Maintenant, avec le recul et l’érosion des années, je crois que j’aimerais pouvoir m’en souvenir, pouvoir mettre d’autres noms sur cet événement fondateur de ma différence. Identifier les témoins en quelque sorte, des témoins vivants, ça serait mieux. En fait, si j’écris cette étrange note, ce soir, c’est probablement dans l’espoir que quelqu’un, quelque part, sur la Lune peut-être si internet va jusque là, qu’un témoin de ce 20 juillet 1969 devant l’écran unique de la télévision française lira ces lignes et saura me répondre. Léon Zitrone ou ses collègues ont-ils menti ? Les hommes ont-ils réellement un jour, celui-ci ou un autre, posé le pied sur l’astre blême de tous les poèmes ? Neil Armstrong serait-il un imposteur, un affabulateur, ou carrément un mythe ? Une des constantes paternalistes de mon géniteur aura été de nier l’authenticité des images que nous donnait à croire la télévision (que penserait-il d’internet aujourd’hui, je doute fort que cette «modernité» lui apparaîtrait plus crédible), et des exemples pour fonder son incrédulité, il pouvait en citer à la pelle, mais il se contentait toujours du même.

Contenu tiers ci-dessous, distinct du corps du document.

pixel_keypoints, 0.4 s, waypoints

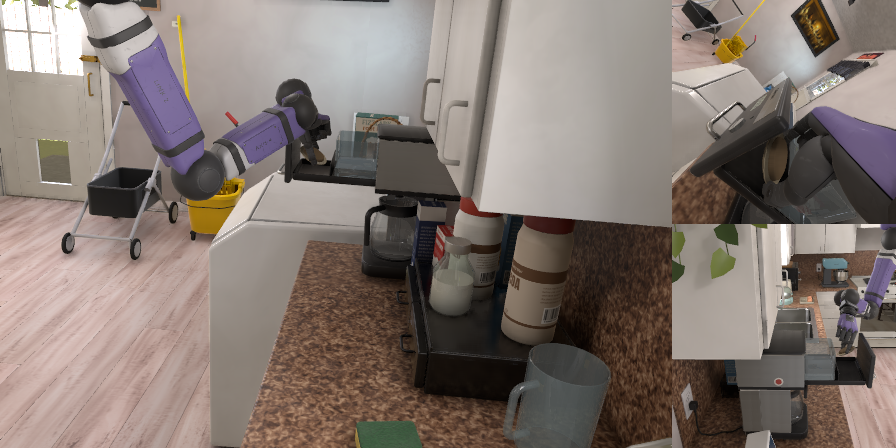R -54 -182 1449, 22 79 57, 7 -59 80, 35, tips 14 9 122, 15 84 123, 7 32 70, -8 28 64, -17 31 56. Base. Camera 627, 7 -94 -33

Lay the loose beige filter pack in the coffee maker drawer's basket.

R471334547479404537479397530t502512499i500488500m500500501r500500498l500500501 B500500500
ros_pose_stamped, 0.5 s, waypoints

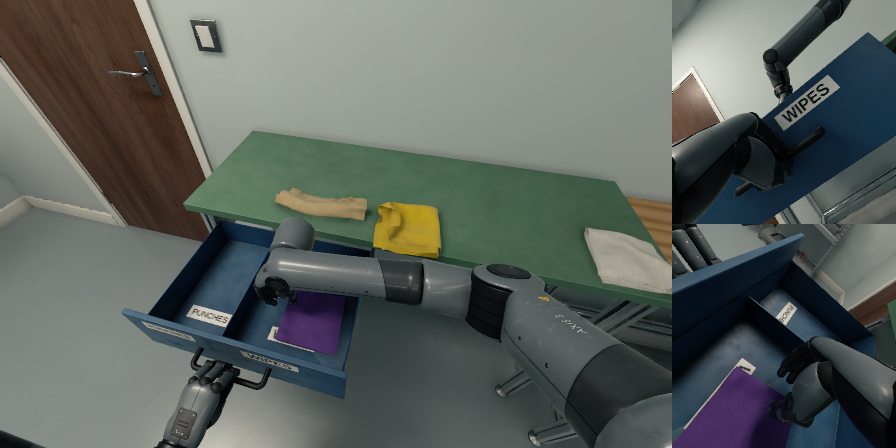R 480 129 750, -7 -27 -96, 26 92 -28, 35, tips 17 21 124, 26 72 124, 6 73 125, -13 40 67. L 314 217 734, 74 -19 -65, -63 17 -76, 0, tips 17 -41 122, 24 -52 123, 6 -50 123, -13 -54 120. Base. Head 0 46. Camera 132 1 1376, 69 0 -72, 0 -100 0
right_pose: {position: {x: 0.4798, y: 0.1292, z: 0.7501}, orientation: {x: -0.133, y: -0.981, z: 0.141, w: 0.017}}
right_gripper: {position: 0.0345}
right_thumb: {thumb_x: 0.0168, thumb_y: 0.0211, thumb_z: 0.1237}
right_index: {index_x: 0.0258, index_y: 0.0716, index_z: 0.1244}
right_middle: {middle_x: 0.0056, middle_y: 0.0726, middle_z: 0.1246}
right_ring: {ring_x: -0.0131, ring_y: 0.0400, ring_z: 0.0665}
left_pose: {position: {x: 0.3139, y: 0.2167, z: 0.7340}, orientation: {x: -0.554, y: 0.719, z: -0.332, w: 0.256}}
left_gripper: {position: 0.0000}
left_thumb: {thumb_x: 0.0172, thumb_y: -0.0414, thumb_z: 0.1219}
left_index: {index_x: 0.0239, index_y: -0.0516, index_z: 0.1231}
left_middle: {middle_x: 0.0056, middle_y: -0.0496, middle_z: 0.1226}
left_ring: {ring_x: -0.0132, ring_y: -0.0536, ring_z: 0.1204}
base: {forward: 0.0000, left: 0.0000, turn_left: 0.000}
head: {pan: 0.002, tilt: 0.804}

Comment pouvait-on croire des images qui nous montraient Fernandel bien vivant dans «La vache et le prisonnier» ou dans un autre film --peu importe, c’était toujours Fernandel qui nous servait de démonstration-- alors que mon père savait bien qu’il était mort ? Il ne fallait pas lui la faire ! Je me suis toujours demandé comment papa pouvait être aussi certain du décès de Fer- nandel… mais, bien évidemment, je n’ai jamais osé l’interroger à ce propos.

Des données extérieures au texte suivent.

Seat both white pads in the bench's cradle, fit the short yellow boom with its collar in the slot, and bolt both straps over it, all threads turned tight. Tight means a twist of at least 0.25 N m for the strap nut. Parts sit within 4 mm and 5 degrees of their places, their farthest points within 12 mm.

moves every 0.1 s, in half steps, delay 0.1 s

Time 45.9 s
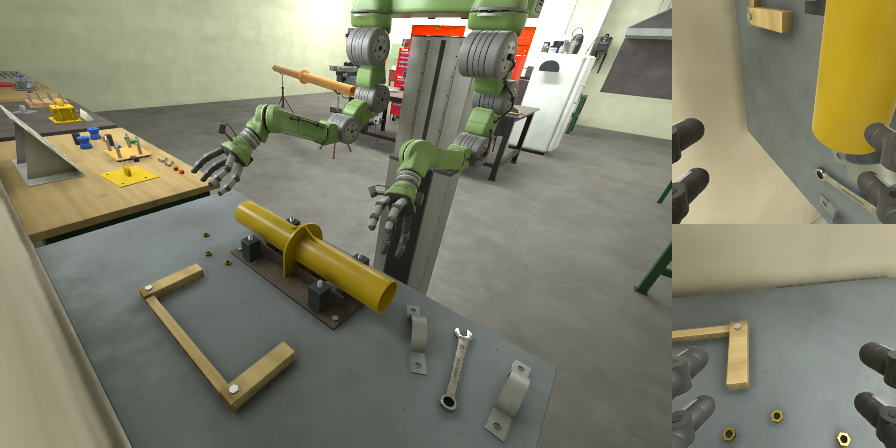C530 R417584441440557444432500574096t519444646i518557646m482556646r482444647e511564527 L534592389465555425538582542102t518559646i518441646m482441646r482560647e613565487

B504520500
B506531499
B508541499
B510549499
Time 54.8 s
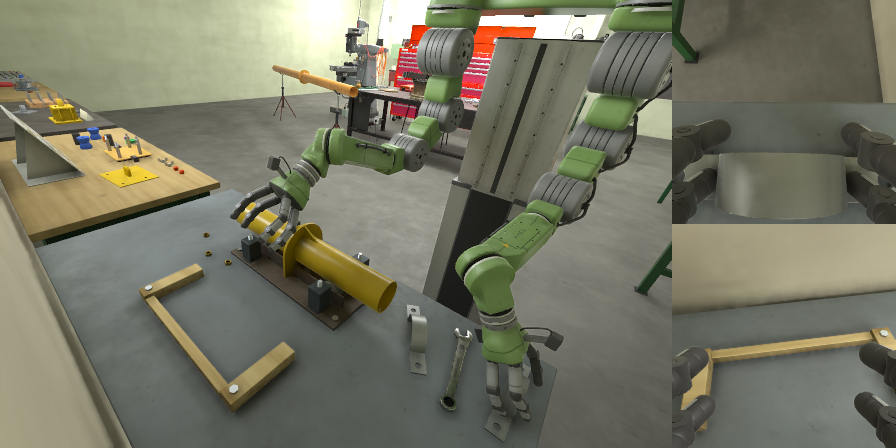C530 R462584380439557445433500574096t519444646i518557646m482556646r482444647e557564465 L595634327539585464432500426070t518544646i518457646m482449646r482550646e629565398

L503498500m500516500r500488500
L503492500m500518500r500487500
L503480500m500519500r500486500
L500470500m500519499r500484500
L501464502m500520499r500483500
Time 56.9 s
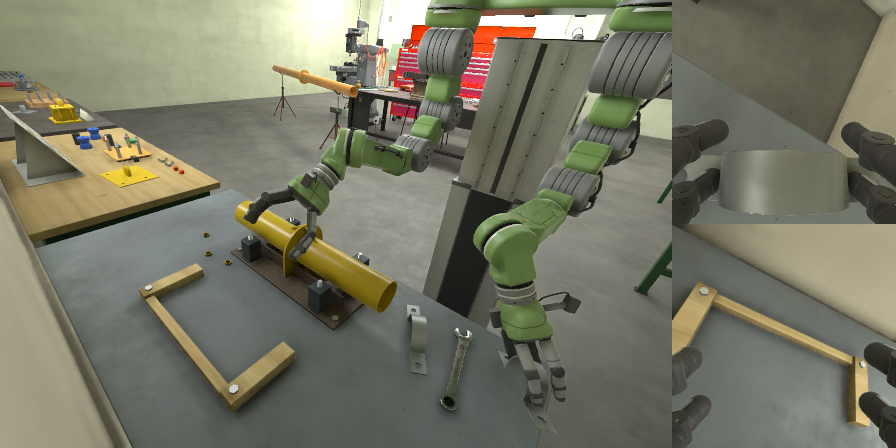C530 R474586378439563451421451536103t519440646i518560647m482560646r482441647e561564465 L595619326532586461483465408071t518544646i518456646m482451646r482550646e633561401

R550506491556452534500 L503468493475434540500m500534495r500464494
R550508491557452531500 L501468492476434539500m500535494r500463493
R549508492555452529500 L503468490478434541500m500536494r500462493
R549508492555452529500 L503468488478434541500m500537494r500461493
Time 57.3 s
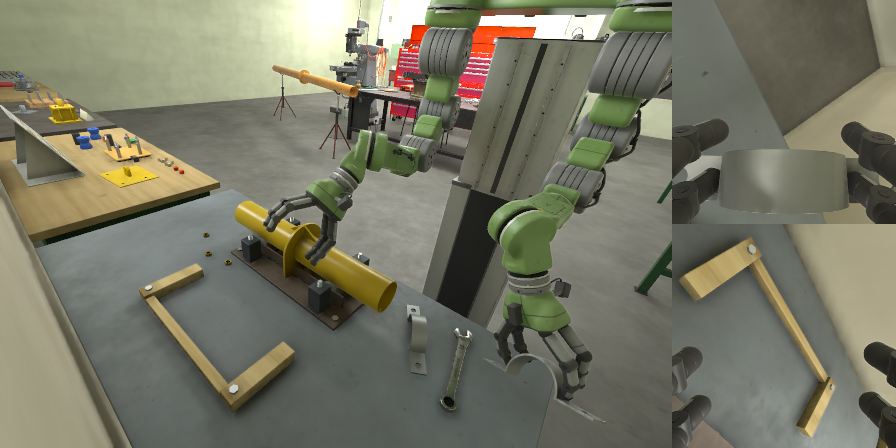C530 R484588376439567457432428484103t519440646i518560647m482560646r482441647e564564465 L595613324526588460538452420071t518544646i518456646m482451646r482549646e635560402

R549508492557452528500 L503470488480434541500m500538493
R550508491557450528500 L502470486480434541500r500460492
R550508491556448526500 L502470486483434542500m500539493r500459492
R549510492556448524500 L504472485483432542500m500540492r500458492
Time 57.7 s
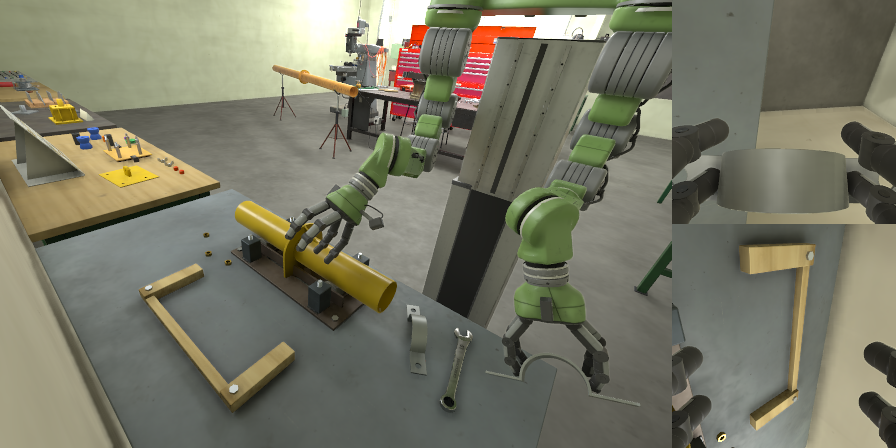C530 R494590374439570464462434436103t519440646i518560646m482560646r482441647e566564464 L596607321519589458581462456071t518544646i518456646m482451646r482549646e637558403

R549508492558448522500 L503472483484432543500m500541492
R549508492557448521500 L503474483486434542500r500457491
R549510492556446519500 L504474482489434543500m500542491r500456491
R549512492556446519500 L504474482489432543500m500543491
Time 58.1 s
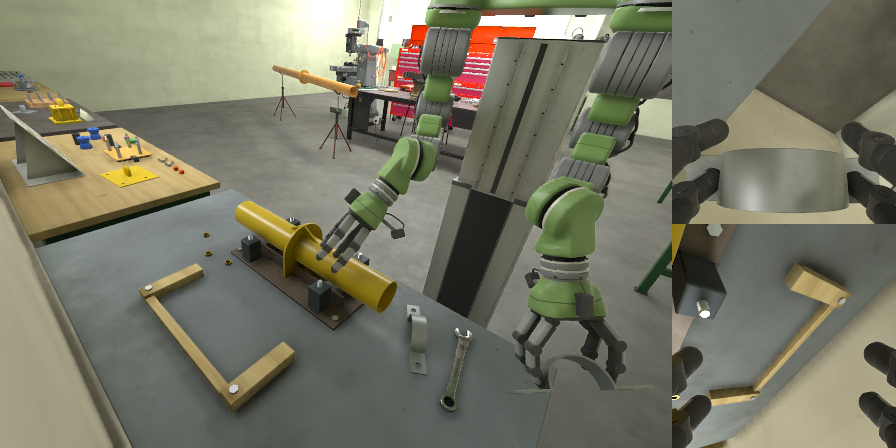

Cela fait cent cinquante cinq mois et vingt deux jours qu’il est mort. Non pas Fernandel mais mon père, ça j’en ai la preuve. Je l’ai vu de mes yeux, j’ai baisé de mes lèvres sa froideur ca- davérique. Maintenant il est retourné à la glèbe, la glèbe d’un cimetière avec vue sur l’océan, tout de même. Un jour, des maçons construiront de belles maisons sur cette colline. Un de ces maçons aura peut-être un fils déçu que son père ne veuille pas partager son rêve cosmique. Un jour où il ne sera plus du tout important pour moi de savoir si les hommes ont marché sur la Lune ou non. Ce jour-là le rêve ira bien plus loin encore j’espère… Mais, ce soir, cette triste soirée du vendredi 26 août 2005, dans les décombres fumants d’un immeuble de misère, des larmes transparentes effacent mes futiles digressions. Il doit hurler son incrédulité, ce petit garçon qui a perdu ses parents la nuit dernière. À quoi bon s’en aller frimer dans le ciel alors qu’on n’a plus de toit sur la tête ! Lance Armstrong, quant à lui, il peut bien s’en aller gagner le Tour de la Lune, avec ou sans EPO, à l'angle du boulevard Vincent-Auriol et de la rue Edmond-Flamand tout le monde s’en fout !
Le plébéien bleu
22:20 Publié dans digression, écrits sur fond bleu | Lien permanent | Commentaires (0)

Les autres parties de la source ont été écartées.